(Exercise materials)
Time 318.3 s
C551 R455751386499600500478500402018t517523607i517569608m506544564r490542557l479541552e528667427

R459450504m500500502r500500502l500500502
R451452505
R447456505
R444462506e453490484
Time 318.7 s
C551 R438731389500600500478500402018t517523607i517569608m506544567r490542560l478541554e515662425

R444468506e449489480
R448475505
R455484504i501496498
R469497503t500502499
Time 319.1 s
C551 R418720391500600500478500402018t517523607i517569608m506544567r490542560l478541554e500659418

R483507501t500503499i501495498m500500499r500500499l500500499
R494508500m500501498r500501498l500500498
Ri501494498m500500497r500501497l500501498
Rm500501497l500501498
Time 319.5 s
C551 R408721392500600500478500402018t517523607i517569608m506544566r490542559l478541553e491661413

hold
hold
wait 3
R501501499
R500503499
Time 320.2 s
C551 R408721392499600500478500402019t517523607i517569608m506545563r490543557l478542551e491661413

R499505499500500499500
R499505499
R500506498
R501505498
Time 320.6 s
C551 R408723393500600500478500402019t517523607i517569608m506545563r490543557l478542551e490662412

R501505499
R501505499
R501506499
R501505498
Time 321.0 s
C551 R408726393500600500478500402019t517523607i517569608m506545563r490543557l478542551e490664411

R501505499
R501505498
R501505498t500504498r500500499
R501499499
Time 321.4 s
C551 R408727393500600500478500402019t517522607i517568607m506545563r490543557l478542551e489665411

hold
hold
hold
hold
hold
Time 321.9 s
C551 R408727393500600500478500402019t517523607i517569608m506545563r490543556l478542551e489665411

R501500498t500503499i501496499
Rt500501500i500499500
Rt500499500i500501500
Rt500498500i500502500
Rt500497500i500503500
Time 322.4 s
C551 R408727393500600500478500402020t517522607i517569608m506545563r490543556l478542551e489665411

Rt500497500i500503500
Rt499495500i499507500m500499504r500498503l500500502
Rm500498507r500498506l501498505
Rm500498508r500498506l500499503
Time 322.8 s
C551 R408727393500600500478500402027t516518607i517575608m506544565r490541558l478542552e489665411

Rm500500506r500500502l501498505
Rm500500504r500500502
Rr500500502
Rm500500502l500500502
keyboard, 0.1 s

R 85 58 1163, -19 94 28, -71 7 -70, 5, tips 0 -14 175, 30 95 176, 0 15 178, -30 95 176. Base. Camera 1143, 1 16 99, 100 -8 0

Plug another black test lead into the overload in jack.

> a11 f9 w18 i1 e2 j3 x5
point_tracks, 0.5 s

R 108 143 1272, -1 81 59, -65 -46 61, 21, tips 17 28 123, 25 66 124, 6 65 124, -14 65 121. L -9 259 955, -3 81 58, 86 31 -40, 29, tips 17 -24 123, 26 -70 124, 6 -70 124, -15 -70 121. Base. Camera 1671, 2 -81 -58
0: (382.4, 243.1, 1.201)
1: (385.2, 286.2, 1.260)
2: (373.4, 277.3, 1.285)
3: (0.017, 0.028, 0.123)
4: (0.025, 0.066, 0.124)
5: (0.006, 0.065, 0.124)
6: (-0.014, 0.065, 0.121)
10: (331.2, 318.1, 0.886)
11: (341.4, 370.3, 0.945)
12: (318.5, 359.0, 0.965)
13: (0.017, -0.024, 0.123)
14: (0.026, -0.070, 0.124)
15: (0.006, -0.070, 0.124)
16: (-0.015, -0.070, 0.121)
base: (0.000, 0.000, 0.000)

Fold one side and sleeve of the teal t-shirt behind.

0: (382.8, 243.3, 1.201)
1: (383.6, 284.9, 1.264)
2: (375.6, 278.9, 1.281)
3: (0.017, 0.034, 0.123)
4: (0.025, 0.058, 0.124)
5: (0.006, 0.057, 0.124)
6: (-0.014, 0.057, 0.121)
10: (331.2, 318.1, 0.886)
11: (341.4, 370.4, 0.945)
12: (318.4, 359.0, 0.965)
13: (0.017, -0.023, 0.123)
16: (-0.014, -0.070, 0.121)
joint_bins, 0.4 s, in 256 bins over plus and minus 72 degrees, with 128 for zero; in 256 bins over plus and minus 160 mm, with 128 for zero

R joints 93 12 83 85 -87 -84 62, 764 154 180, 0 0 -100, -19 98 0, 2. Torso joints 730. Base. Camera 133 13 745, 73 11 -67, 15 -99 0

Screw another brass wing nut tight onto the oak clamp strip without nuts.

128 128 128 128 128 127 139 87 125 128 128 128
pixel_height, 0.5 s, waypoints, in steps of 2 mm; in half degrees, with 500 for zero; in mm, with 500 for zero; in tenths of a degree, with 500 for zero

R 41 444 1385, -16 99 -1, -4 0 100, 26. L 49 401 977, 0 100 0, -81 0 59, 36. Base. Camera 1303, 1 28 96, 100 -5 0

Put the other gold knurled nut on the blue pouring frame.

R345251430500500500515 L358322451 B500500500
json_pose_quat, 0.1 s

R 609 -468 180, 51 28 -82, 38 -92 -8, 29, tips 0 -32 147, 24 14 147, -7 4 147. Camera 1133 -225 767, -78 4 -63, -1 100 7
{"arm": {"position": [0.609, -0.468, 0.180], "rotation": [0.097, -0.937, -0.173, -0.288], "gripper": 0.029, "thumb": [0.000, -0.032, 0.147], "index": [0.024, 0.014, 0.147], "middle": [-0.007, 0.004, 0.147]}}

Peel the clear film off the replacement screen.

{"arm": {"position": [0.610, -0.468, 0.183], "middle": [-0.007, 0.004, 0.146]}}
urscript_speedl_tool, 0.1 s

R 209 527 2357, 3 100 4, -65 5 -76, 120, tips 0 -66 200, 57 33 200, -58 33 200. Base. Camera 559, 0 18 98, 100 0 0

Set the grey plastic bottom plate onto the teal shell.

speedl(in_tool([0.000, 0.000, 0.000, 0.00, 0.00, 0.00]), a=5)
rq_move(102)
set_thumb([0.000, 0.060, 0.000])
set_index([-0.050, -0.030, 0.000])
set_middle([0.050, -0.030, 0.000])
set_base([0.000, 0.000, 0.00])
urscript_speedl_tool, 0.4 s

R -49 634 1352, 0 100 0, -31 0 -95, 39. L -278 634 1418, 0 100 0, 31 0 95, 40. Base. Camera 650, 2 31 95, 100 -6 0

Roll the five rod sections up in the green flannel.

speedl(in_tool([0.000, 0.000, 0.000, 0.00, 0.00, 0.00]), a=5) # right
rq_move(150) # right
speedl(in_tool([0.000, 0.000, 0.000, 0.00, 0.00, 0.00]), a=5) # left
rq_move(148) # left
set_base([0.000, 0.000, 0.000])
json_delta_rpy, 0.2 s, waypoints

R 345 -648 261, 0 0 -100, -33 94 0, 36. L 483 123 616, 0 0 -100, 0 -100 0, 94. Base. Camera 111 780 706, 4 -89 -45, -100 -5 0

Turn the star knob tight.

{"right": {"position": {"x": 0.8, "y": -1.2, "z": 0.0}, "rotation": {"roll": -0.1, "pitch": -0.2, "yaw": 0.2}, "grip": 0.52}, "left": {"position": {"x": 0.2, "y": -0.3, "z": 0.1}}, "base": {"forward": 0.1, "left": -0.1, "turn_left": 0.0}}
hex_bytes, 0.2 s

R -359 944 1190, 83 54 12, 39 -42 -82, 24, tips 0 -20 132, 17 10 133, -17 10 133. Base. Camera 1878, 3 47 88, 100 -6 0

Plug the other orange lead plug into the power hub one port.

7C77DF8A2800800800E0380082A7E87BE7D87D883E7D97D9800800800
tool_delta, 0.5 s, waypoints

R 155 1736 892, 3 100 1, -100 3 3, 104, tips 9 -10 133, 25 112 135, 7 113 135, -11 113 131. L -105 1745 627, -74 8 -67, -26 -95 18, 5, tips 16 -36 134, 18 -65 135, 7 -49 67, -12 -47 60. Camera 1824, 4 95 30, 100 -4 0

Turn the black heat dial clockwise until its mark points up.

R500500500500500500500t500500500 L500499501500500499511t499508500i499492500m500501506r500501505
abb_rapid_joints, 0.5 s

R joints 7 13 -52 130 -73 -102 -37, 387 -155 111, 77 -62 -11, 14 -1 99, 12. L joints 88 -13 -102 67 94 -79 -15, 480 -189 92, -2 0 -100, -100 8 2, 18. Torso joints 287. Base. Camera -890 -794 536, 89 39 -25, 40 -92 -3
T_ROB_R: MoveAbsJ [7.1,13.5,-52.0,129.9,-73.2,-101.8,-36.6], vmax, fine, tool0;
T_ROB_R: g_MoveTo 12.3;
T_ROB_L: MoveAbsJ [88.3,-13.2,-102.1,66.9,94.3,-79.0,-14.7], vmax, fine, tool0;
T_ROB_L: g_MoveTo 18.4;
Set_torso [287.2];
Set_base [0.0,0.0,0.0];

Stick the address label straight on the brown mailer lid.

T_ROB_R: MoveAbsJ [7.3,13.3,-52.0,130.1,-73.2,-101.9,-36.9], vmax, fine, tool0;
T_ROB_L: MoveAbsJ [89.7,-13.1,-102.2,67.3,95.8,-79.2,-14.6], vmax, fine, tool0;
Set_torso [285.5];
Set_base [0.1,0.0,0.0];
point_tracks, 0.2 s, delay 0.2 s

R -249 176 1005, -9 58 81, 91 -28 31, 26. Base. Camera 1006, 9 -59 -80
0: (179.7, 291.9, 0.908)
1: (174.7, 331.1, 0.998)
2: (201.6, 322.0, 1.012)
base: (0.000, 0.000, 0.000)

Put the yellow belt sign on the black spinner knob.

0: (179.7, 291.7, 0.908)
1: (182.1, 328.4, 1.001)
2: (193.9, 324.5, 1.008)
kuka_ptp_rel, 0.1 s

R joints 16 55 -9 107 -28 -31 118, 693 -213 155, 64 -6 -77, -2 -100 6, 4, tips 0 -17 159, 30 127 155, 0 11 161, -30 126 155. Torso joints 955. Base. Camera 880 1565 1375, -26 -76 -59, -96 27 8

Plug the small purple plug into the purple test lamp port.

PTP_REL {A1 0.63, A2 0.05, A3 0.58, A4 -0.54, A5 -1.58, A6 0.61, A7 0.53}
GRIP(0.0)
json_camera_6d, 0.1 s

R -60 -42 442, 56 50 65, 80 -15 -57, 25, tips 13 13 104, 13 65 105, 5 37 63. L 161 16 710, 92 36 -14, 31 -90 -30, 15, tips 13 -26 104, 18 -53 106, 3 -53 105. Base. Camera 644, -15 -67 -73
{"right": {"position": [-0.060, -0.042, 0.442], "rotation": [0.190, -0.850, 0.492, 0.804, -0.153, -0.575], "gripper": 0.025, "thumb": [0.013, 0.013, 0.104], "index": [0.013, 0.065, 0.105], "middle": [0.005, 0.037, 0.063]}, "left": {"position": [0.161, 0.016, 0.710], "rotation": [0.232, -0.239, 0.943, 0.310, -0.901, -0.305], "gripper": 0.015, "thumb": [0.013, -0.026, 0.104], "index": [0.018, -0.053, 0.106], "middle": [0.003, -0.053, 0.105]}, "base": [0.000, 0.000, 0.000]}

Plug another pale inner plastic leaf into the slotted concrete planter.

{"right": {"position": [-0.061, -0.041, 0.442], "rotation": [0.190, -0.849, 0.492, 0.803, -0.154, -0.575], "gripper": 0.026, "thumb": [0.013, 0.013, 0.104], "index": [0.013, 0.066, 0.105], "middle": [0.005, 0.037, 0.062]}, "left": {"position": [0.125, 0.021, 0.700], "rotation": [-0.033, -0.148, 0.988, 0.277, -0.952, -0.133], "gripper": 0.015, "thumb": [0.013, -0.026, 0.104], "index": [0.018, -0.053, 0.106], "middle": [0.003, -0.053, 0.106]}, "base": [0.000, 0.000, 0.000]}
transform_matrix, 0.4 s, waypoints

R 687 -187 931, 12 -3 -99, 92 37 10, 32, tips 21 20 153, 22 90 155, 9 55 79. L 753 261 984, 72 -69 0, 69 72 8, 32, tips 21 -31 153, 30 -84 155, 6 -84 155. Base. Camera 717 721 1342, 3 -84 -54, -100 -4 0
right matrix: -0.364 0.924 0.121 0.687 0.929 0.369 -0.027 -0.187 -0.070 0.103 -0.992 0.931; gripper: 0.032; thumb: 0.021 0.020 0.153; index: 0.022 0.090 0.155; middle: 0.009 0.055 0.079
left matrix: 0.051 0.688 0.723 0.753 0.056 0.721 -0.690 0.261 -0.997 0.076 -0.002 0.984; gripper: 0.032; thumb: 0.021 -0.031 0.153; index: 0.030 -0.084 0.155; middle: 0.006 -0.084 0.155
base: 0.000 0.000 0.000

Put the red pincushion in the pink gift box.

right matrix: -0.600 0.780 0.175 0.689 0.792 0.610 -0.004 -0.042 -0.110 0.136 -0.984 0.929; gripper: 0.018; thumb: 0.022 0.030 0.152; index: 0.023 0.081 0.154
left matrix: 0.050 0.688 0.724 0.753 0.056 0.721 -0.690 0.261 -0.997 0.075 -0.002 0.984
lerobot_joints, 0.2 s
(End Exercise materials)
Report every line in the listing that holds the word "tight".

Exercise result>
Screw another brass wing nut tight onto the oak clamp strip without nuts.
Turn the star knob tight.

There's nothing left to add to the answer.